For the week of Oct. 4-10, the UHC administered 471 vaccines, a decrease from the 530 administered last week. Cumulatively, the UHC has administered 27,449 vaccines.

Students and faculty may book a vaccine appointment at the UHC Vaccine Portal or get vaccinated at any University System of Georgia school. Students may also get tested for COVID-19 at the UHC with walk-in appointments.

Data breakdown: Athens-Clarke County

According to the DPH, from Oct. 8-13, the county reported 84 new confirmed cases, compared to 135 from Oct. 2-7, according to the Georgia DPH. The county’s seven-day average positivity rate was 5.8%. The World Health Organization recommends communities maintain a positivity rate below 5%.

This week, ACC reported zero confirmed COVID-19 deaths.

According to the Georgia Geospatial Information Office, the number of current hospitalizations in Region E — which includes ACC and several surrounding counties — decreased last week. On Oct. 13, there were 104 hospitalized COVID-19 patients, compared to 118 on Oct. 6.

According to the Georgia DPH, about 45% of the county is fully vaccinated. This percentage is below what is needed to achieve herd immunity, when enough people are vaccinated to stop or severely slow transmission of the virus.

Data breakdown: Georgia

Statewide, the weekly rate of new confirmed COVID-19 cases has decreased.
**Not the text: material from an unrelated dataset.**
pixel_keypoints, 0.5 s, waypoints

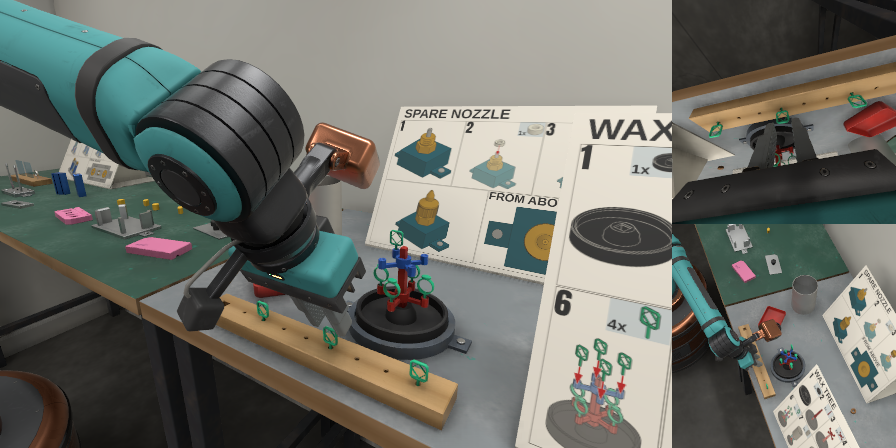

According to the DPH, Georgia reported 12,739 confirmed COVID-19 cases between Oct. 8-13. This is a decrease of about 5,800 from the 18,584 cases between Oct. 2-7. The state’s seven-day average positivity rate decreased to 7.7% on Oct. 13, according to current data.

The number of confirmed deaths in the state decreased drastically — Georgia recorded 339 confirmed COVID-19 deaths between Oct. 8-13 compared to the 614 between Oct. 2-7.

According to the DPH, about 5 million Georgians have been fully vaccinated, or about 49% of the state. In comparison, the U.S. has a current full vaccination rate of 56%. Approximately 5.7 million Georgians, or 55% of the state, have received at least one dose of the vaccine.

According to the CDC, even fully vaccinated people should wear a mask indoors if in an area of substantial or high transmission. Currently, the CDC says Clarke County’s level of community transmission is high, along with most other counties in Georgia. The CDC has also released guidelines advising vaccinated individuals to still wear masks over their nose and mouth when in public, indoor settings.